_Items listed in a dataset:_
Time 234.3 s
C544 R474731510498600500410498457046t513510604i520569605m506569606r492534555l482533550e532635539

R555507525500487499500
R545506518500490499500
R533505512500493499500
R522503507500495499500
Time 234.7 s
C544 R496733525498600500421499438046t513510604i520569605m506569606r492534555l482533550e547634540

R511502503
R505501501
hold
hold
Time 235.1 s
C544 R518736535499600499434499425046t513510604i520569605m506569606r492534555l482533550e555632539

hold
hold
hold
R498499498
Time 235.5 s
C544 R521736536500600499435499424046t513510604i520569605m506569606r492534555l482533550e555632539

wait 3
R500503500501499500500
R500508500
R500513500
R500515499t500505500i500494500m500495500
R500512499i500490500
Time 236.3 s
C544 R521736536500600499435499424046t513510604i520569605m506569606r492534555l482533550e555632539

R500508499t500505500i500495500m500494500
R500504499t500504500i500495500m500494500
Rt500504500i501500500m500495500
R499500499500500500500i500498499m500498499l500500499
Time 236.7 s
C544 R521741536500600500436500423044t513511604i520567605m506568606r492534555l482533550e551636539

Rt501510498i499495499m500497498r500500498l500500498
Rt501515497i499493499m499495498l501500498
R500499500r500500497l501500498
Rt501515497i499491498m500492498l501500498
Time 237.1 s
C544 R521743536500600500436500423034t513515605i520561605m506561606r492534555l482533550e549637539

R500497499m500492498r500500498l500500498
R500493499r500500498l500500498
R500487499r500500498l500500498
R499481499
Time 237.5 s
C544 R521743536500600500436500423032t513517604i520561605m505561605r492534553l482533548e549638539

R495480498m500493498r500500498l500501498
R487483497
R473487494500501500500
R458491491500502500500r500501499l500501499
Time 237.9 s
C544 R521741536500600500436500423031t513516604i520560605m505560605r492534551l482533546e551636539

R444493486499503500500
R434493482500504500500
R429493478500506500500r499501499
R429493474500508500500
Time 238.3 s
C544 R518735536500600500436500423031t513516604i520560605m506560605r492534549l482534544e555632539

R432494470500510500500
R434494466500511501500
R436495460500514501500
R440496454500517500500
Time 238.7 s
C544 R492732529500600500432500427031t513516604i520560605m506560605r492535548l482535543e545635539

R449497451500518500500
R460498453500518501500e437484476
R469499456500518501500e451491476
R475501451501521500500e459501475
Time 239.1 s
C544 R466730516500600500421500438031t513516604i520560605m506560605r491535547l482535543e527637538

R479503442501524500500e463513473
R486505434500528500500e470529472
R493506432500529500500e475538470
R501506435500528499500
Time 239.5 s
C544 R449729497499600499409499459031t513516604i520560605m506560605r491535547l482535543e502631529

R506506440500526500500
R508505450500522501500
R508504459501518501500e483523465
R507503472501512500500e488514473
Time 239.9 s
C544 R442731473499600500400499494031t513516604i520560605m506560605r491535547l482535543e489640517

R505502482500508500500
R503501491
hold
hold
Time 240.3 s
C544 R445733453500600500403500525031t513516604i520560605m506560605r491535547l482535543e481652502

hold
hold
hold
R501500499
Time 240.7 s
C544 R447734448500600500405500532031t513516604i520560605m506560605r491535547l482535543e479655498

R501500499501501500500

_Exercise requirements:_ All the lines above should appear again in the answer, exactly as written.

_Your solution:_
Time 234.3 s
C544 R474731510498600500410498457046t513510604i520569605m506569606r492534555l482533550e532635539

R555507525500487499500
R545506518500490499500
R533505512500493499500
R522503507500495499500
Time 234.7 s
C544 R496733525498600500421499438046t513510604i520569605m506569606r492534555l482533550e547634540

R511502503
R505501501
hold
hold
Time 235.1 s
C544 R518736535499600499434499425046t513510604i520569605m506569606r492534555l482533550e555632539

hold
hold
hold
R498499498
Time 235.5 s
C544 R521736536500600499435499424046t513510604i520569605m506569606r492534555l482533550e555632539

wait 3
R500503500501499500500
R500508500
R500513500
R500515499t500505500i500494500m500495500
R500512499i500490500
Time 236.3 s
C544 R521736536500600499435499424046t513510604i520569605m506569606r492534555l482533550e555632539

R500508499t500505500i500495500m500494500
R500504499t500504500i500495500m500494500
Rt500504500i501500500m500495500
R499500499500500500500i500498499m500498499l500500499
Time 236.7 s
C544 R521741536500600500436500423044t513511604i520567605m506568606r492534555l482533550e551636539

Rt501510498i499495499m500497498r500500498l500500498
Rt501515497i499493499m499495498l501500498
R500499500r500500497l501500498
Rt501515497i499491498m500492498l501500498
Time 237.1 s
C544 R521743536500600500436500423034t513515605i520561605m506561606r492534555l482533550e549637539

R500497499m500492498r500500498l500500498
R500493499r500500498l500500498
R500487499r500500498l500500498
R499481499
Time 237.5 s
C544 R521743536500600500436500423032t513517604i520561605m505561605r492534553l482533548e549638539

R495480498m500493498r500500498l500501498
R487483497
R473487494500501500500
R458491491500502500500r500501499l500501499
Time 237.9 s
C544 R521741536500600500436500423031t513516604i520560605m505560605r492534551l482533546e551636539

R444493486499503500500
R434493482500504500500
R429493478500506500500r499501499
R429493474500508500500
Time 238.3 s
C544 R518735536500600500436500423031t513516604i520560605m506560605r492534549l482534544e555632539

R432494470500510500500
R434494466500511501500
R436495460500514501500
R440496454500517500500
Time 238.7 s
C544 R492732529500600500432500427031t513516604i520560605m506560605r492535548l482535543e545635539

R449497451500518500500
R460498453500518501500e437484476
R469499456500518501500e451491476
R475501451501521500500e459501475
Time 239.1 s
C544 R466730516500600500421500438031t513516604i520560605m506560605r491535547l482535543e527637538

R479503442501524500500e463513473
R486505434500528500500e470529472
R493506432500529500500e475538470
R501506435500528499500
Time 239.5 s
C544 R449729497499600499409499459031t513516604i520560605m506560605r491535547l482535543e502631529

R506506440500526500500
R508505450500522501500
R508504459501518501500e483523465
R507503472501512500500e488514473
Time 239.9 s
C544 R442731473499600500400499494031t513516604i520560605m506560605r491535547l482535543e489640517

R505502482500508500500
R503501491
hold
hold
Time 240.3 s
C544 R445733453500600500403500525031t513516604i520560605m506560605r491535547l482535543e481652502

hold
hold
hold
R501500499
Time 240.7 s
C544 R447734448500600500405500532031t513516604i520560605m506560605r491535547l482535543e479655498

R501500499501501500500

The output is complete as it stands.